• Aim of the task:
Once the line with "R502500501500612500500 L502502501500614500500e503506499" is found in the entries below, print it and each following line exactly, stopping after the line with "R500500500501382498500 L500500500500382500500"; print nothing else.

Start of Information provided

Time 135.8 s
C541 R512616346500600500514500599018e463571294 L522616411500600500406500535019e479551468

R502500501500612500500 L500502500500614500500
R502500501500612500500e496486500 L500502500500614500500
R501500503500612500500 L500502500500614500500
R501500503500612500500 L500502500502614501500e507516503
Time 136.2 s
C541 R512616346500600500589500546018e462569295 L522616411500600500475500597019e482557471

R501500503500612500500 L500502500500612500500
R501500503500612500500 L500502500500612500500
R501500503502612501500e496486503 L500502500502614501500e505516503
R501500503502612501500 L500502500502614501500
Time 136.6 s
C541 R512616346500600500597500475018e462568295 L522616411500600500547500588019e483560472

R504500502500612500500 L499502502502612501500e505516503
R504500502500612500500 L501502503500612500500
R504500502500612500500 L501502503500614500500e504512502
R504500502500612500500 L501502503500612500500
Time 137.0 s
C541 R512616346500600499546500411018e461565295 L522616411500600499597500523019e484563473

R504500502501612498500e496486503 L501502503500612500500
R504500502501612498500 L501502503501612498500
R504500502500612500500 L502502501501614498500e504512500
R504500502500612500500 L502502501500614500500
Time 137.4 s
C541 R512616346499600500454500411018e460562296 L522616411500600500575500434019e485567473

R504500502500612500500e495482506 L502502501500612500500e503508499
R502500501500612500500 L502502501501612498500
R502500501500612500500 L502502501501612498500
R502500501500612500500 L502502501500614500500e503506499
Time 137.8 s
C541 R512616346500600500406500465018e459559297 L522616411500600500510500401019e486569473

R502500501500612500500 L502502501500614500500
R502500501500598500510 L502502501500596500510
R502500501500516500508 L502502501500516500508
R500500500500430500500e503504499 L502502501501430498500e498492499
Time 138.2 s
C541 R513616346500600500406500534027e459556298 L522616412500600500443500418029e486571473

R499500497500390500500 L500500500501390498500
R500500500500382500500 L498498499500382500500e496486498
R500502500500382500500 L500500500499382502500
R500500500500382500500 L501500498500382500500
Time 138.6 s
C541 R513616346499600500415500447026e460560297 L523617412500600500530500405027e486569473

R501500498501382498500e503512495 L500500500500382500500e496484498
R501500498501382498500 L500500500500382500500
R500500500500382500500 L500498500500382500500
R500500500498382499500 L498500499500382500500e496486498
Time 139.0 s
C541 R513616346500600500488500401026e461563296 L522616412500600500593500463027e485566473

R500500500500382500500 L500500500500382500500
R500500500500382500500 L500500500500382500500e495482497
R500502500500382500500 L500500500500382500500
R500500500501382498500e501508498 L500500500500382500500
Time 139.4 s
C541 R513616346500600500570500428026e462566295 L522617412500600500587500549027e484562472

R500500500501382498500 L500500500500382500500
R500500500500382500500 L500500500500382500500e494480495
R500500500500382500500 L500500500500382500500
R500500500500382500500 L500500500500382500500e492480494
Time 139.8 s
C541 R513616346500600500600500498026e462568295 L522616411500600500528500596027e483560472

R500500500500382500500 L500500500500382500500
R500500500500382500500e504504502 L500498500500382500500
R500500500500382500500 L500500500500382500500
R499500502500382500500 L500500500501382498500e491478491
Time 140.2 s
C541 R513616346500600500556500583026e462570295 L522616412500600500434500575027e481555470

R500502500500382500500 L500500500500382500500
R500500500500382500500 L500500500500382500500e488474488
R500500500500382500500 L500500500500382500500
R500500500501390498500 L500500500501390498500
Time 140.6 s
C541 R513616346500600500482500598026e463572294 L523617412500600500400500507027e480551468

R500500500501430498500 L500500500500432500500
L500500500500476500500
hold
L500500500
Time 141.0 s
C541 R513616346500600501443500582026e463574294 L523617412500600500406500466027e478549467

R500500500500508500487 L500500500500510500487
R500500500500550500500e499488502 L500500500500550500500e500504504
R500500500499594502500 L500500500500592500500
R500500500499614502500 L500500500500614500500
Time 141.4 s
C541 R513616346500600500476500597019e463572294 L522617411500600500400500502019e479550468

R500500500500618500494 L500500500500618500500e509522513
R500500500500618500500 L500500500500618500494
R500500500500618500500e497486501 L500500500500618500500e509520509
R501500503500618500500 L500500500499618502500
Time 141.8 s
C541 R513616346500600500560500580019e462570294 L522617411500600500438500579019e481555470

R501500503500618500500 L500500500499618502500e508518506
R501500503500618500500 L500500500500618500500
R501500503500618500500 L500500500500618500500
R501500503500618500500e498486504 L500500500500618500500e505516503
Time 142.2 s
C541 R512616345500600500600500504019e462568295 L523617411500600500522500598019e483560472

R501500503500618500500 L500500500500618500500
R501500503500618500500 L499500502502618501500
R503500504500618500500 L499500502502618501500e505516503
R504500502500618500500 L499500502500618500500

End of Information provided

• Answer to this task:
R502500501500612500500 L502502501500614500500e503506499
Time 137.8 s
C541 R512616346500600500406500465018e459559297 L522616411500600500510500401019e486569473

R502500501500612500500 L502502501500614500500
R502500501500598500510 L502502501500596500510
R502500501500516500508 L502502501500516500508
R500500500500430500500e503504499 L502502501501430498500e498492499
Time 138.2 s
C541 R513616346500600500406500534027e459556298 L522616412500600500443500418029e486571473

R499500497500390500500 L500500500501390498500
R500500500500382500500 L498498499500382500500e496486498
R500502500500382500500 L500500500499382502500
R500500500500382500500 L501500498500382500500
Time 138.6 s
C541 R513616346499600500415500447026e460560297 L523617412500600500530500405027e486569473

R501500498501382498500e503512495 L500500500500382500500e496484498
R501500498501382498500 L500500500500382500500
R500500500500382500500 L500498500500382500500
R500500500498382499500 L498500499500382500500e496486498
Time 139.0 s
C541 R513616346500600500488500401026e461563296 L522616412500600500593500463027e485566473

R500500500500382500500 L500500500500382500500
R500500500500382500500 L500500500500382500500e495482497
R500502500500382500500 L500500500500382500500
R500500500501382498500e501508498 L500500500500382500500
Time 139.4 s
C541 R513616346500600500570500428026e462566295 L522617412500600500587500549027e484562472

R500500500501382498500 L500500500500382500500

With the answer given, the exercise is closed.